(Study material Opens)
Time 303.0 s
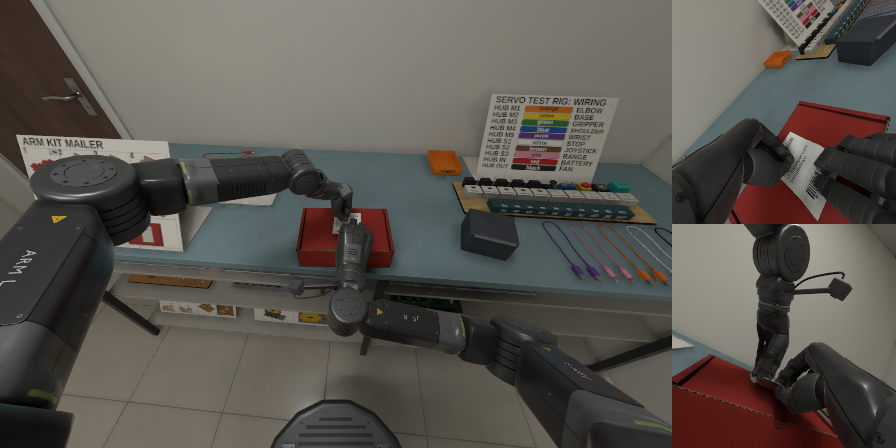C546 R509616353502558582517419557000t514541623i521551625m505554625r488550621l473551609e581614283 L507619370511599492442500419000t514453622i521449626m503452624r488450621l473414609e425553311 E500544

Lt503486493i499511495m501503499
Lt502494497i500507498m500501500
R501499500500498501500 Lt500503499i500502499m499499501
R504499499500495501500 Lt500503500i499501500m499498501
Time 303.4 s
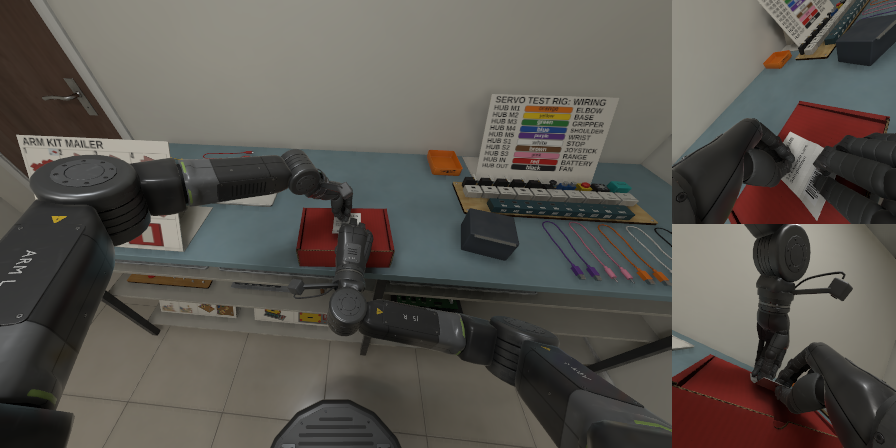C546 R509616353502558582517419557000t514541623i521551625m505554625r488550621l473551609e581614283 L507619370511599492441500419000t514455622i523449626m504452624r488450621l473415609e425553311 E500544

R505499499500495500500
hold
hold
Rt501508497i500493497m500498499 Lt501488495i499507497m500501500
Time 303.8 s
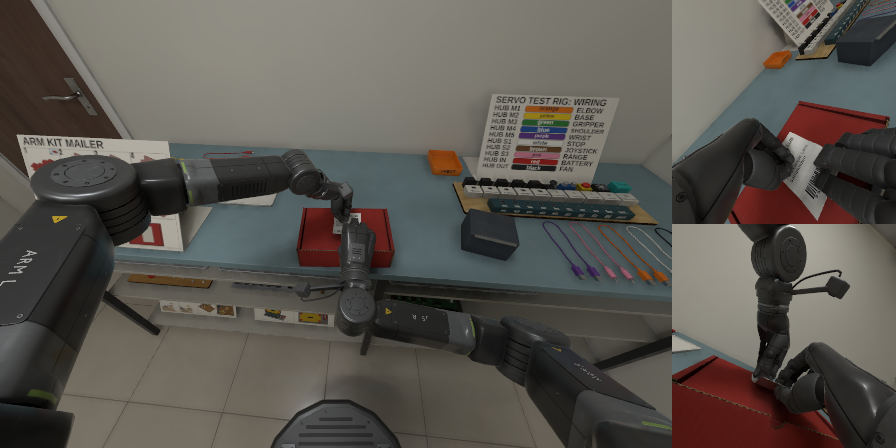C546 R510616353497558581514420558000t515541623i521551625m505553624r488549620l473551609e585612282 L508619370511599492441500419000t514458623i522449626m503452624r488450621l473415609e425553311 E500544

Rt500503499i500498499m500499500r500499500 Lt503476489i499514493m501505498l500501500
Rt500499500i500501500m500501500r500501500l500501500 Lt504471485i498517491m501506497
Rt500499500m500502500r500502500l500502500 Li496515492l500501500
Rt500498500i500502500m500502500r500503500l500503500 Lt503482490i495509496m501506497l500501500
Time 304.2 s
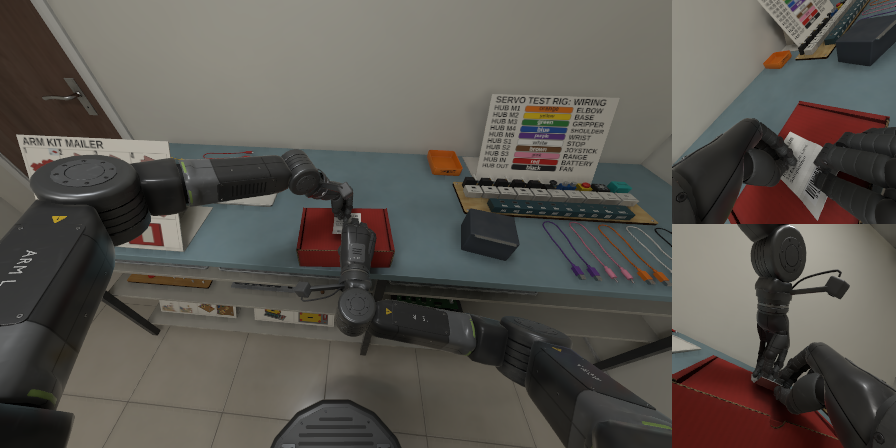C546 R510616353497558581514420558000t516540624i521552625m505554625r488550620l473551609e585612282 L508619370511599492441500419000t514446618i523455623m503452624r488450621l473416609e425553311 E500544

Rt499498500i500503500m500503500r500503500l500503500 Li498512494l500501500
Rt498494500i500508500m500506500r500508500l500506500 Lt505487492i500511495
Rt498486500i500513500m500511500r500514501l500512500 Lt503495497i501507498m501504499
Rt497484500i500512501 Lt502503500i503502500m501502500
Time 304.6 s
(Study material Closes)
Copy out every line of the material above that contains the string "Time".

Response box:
Time 303.0 s
Time 303.4 s
Time 303.8 s
Time 304.2 s
Time 304.6 s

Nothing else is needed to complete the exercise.